Up to now, WIC participants had to use vouchers or electronic benefits cards (EBT) at the store.
With the proposed changes, participants could shop online for groceries – a move that aims to improve the WIC shopping experience while increasing equity and access to nutritious foods for WIC participants, thus positively impacting nutrition security.
May 2023 Update: 329 Salud America! members submitted a model comment and were among over 1,600 people overall to USDA’s proposed changes to enable WIC participants to shop online for food. The model comment was created by Salud America! at UT Health San Antonio in partnership with UnidosUs.
The comment period ended May 24, 2023.
Submit This Model Comment on Online WIC Food Shopping
The WIC program offers essential resources for families across the United States.
WIC participants, including those who are Hispanic/Latino, are more likely to have a more nutritious diet and better health outcomes. (salud.to/wiclatinos)
While WIC provides nutritional and health-related benefits to families, many WIC participants still face barriers like inequitable access to food and disparities in diet-related illnesses. Latino children were 1.8 times (bit.ly/omhobesity) more likely to be obese compared to non-Latino white children. 1 in 2 Latinos are at risk for developing type 2 diabetes at some point in their lifetime (https://salud.to/WeightDiabetes). Transportation and mobility barriers also pose as a challenge for families in rural neighborhoods (https://salud.to/safetofood).
With this in mind, the proposed changes to streamline and modernize WIC to enable online food shopping to participants would greatly benefit families by creating flexibility for families facing these barriers. If implemented, the ability to shop for food online should include safeguards against data collection and surveillance, manipulative online marketing techniques, and pervasive promotion of unhealthy foods (https://salud.to/onlinesnap).
Overall, the proposed changes could create a more convenient and equitable WIC shopping experience for Latino families.
What is WIC?
WIC is a federal food and nutrition program run by the USDA.
The program provides federal grants to states for supplemental foods, health care referrals, and nutrition education for low-income pregnant, breastfeeding, and non-breastfeeding postpartum women, and to infants and children up to age 5 at nutritional risk.
Program participation rates are highest among WIC-eligible Latino and Black individuals.
“Previous updates to the WIC food packages were shown to help increase access to healthier foods for Hispanic and Latino WIC participants,” according to the USDA.
Why is USDA Proposing to Enable Online WIC Food Shopping?
For many families, the in-person WIC shopping requirement is a challenge.
Many WIC participants already face disparities like:
- Mobility or limited access to transportation.
- Live remote or rural communities.
- Special dietary needs that require supplemental foods that may not be available at the closest WIC-authorized grocery store.
The proposed WIC changes aim to eliminate these barriers and improve the food shopping experience for WIC participants.
Specific changes include:
- Removing barriers to online shopping using WIC benefits including removing the legal requirement that a WIC shopper must complete their transaction in the presence of a cashier.
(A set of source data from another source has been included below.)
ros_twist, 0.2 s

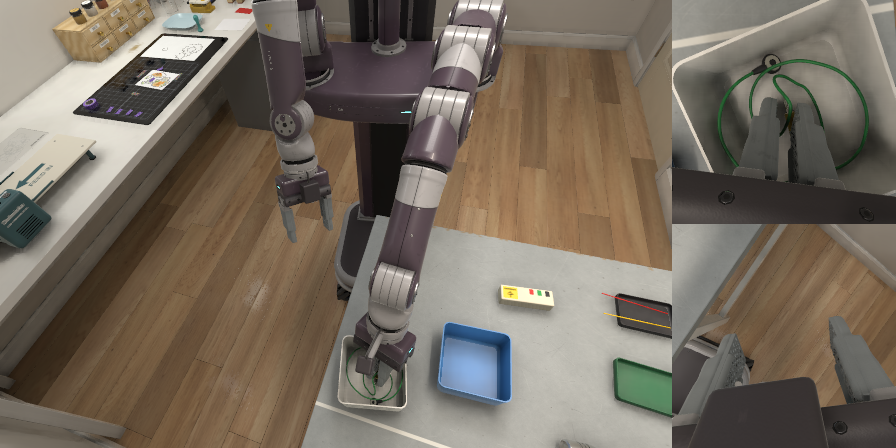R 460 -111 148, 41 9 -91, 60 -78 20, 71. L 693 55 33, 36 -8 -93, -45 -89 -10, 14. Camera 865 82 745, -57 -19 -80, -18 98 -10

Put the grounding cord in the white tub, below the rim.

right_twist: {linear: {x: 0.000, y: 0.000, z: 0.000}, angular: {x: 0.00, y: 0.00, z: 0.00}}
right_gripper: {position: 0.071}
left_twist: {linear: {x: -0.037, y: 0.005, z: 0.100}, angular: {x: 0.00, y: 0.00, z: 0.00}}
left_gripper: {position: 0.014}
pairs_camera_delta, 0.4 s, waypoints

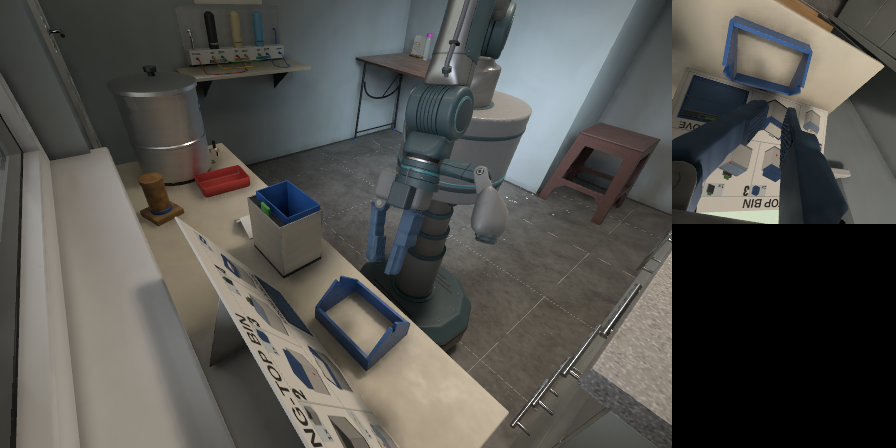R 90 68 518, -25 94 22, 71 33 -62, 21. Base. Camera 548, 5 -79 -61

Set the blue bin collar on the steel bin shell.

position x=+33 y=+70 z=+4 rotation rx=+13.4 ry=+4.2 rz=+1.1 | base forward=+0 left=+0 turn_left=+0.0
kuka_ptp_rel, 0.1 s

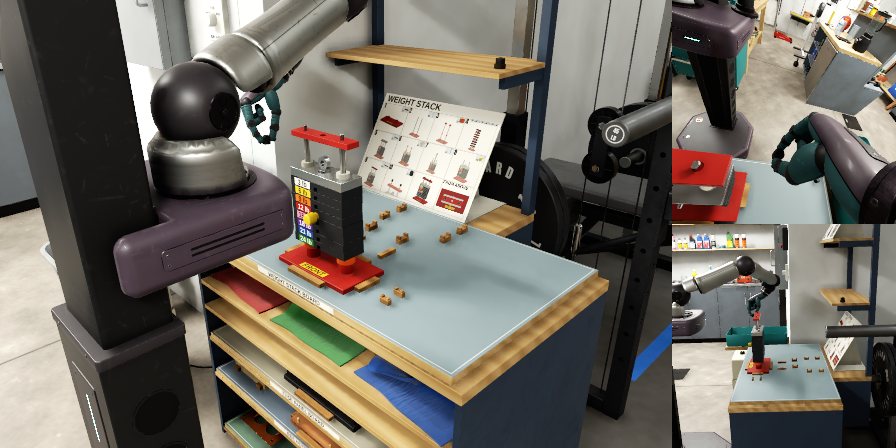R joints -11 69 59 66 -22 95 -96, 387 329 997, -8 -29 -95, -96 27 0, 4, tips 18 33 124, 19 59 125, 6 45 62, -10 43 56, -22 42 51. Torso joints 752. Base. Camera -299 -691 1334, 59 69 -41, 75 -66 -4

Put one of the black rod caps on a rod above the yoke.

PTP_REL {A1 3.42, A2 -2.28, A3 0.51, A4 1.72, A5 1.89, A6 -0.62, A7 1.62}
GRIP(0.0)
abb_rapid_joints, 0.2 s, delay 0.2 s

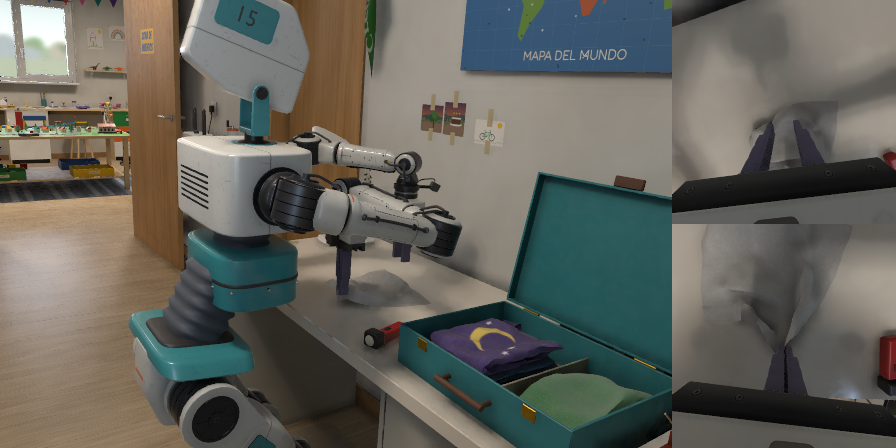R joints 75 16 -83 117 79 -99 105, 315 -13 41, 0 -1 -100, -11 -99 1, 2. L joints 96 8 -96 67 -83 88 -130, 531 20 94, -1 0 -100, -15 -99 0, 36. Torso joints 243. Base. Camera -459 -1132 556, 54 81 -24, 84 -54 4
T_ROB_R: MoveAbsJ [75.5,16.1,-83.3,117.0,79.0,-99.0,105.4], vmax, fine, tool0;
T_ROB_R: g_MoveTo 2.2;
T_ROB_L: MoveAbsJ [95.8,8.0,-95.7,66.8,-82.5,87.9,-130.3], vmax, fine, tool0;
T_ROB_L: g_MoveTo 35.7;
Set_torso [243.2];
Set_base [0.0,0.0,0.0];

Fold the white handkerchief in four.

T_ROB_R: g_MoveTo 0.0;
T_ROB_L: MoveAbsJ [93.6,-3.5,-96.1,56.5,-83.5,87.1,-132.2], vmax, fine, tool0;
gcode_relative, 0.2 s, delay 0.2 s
- Streamlining and modernizing how WIC participants get their benefits, including encouraging WIC state agencies to allow for issuing benefits remotely, when possible.
- Meeting the needs of a modern, data-driven program, including setting the expectation that states create two new WIC staff positions to support the demands of creating online shopping in WIC.
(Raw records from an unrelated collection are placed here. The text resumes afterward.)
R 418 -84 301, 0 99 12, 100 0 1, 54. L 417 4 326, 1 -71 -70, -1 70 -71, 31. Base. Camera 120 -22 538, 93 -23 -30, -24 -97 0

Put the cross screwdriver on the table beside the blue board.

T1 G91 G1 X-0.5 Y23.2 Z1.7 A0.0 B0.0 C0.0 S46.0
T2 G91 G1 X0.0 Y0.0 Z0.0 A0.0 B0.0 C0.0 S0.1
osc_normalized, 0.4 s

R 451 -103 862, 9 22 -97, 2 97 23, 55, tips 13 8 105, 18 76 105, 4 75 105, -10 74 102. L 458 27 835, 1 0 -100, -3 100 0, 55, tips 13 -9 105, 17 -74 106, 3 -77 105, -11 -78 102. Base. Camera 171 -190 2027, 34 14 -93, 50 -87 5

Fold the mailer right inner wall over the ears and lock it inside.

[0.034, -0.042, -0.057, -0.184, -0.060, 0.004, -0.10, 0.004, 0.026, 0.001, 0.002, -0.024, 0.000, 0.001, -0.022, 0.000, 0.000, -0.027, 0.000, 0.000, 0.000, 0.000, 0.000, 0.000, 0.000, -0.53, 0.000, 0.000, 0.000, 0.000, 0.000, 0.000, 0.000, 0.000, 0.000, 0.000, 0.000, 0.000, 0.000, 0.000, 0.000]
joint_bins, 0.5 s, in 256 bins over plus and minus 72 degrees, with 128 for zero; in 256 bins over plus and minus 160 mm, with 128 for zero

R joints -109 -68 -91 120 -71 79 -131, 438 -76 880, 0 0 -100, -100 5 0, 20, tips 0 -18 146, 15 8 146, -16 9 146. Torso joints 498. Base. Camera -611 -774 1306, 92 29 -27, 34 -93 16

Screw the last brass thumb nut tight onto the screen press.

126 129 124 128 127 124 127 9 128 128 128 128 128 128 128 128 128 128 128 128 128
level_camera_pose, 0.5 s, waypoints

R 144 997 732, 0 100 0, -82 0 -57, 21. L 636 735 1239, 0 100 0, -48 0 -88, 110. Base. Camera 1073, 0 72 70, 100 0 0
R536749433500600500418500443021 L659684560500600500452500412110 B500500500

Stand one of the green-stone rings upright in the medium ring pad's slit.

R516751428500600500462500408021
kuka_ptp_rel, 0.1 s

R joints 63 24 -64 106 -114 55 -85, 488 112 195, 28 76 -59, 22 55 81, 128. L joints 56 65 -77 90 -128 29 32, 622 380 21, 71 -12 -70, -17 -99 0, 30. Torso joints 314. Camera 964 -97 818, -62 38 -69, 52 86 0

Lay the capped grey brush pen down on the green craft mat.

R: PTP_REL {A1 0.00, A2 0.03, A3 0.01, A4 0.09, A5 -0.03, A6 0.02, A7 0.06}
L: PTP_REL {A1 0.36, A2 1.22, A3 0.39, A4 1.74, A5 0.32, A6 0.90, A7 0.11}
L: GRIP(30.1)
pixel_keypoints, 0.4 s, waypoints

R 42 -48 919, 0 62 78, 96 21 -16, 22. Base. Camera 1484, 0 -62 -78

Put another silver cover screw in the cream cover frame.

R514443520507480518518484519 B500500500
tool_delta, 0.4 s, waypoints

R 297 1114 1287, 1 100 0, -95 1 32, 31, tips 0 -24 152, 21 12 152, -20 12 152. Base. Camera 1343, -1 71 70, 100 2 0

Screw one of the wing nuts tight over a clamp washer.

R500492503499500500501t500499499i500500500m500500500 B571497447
“Overall, the proposed changes would advance nutrition security by improving the WIC shopping experience and ensuring that WIC participants have equitable access to nutritious foods,” according to the USDA.
What Are the Next Steps for WIC Online Food Shopping?
Allowing WIC participants to shop online for food can save them time and gives “more ease than ever before” to accessing healthier items, said Dr. Jamila Taylor, President & CEO of the National WIC Association.
“Recognizing major shifts in the retail landscape, this proposal meets WIC participants where they are and addresses barriers to food access that are often felt disproportionately by rural and Black and Brown communities,” Taylor said. “It unleashes a new era of innovation, building on State projects to start online WIC shopping platforms and encouraging a program-wide shift toward modern transaction technologies like mobile payments. These proposed changes open the door to new internet vendors who can meet the specific needs of WIC participants, ideally incorporating features that will simplify and streamline the WIC shopping experience, like filters for WIC-approved items.”
You can submit a public comment, too.
Public input is critical because it gives federal officials information about the potential impact of a proposed regulation, according to Unidos US. Participating in the rulemaking process allows you or your organization to shape federal programs and the rules that govern.
The current comment period ended May 24, 2023.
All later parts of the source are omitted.